Elle invoque tout d’abord le manquement de la société X à son obligation de suivi du projet. Elle rappelle que le contrat d’intégration mettait à la charge de la société X une obligation de comptabilisation des charges prévisionnelles et une obligation, distincte, de suivi des écarts, qu’en vertu de la première de ces obligations, la société X devait informer mensuellement la société Thyssen du nombre de jour homme réalisés sur le projet, sans pouvoir bénéficier d’une révision du prix forfaitaire à la hausse en cas de surconsommation des charges prévisionnelles. Quant à l’obligation de suivi des écarts, elle explique qu’elle imposait à la société X d’identifier clairement les écarts au fur et à mesure de leur découverte, de les chiffrer et de procéder à l’analyse de leur imputabilité.

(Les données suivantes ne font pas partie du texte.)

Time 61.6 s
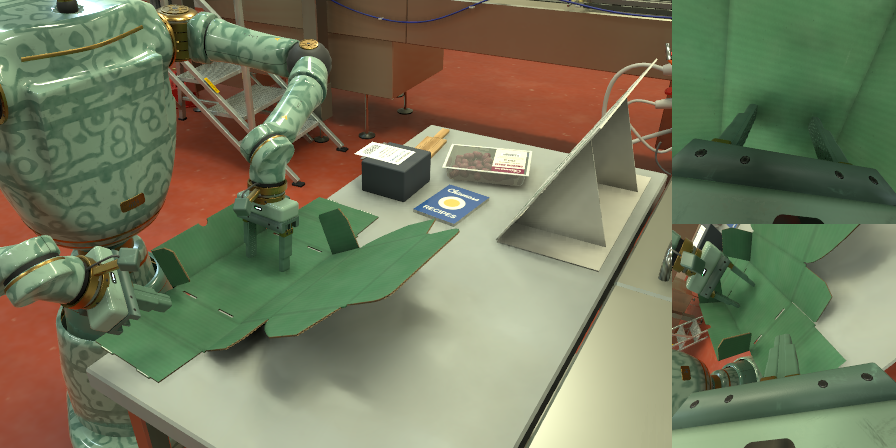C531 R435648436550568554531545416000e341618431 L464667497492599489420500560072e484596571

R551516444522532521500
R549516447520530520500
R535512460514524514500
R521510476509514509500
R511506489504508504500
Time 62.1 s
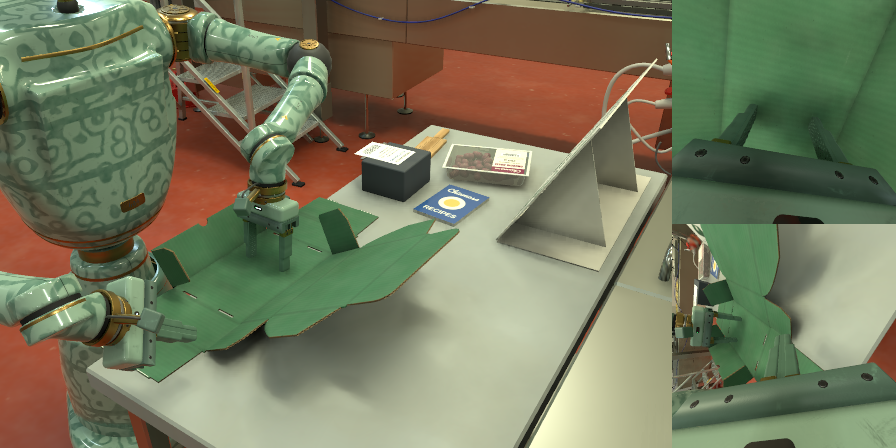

Elle soutient que le tribunal de commerce de Paris a commis une erreur d’appréciation en confondant la comptabilisation des charges prévisionnelles, qui a été effectuée par la société X, et l’obligation de mettre en 'uvre la procédure de suivi des écarts, qui au contraire n’a pas été exécutée par la société X, malgré les nombreuses sollicitations de la société Thyssen dans les comptes rendus du comité opérationnel.
Elle souligne en outre que le rapport de l’expert conclut que la société Thyssen n’a pas pu effectuer des arbitrages utiles car la société X n’a pas valorisé les écarts conformément à son obligation contractuelle de suivi.
La société Thyssen soutient ensuite qu’elle n’a eu d’autre choix que de refuser de payer un complément de rémunération à la société X puisque la preuve de l’évolution des besoins de la société Thyssen et de son acceptation d’une rémunération supplémentaire n’est pas rapportée.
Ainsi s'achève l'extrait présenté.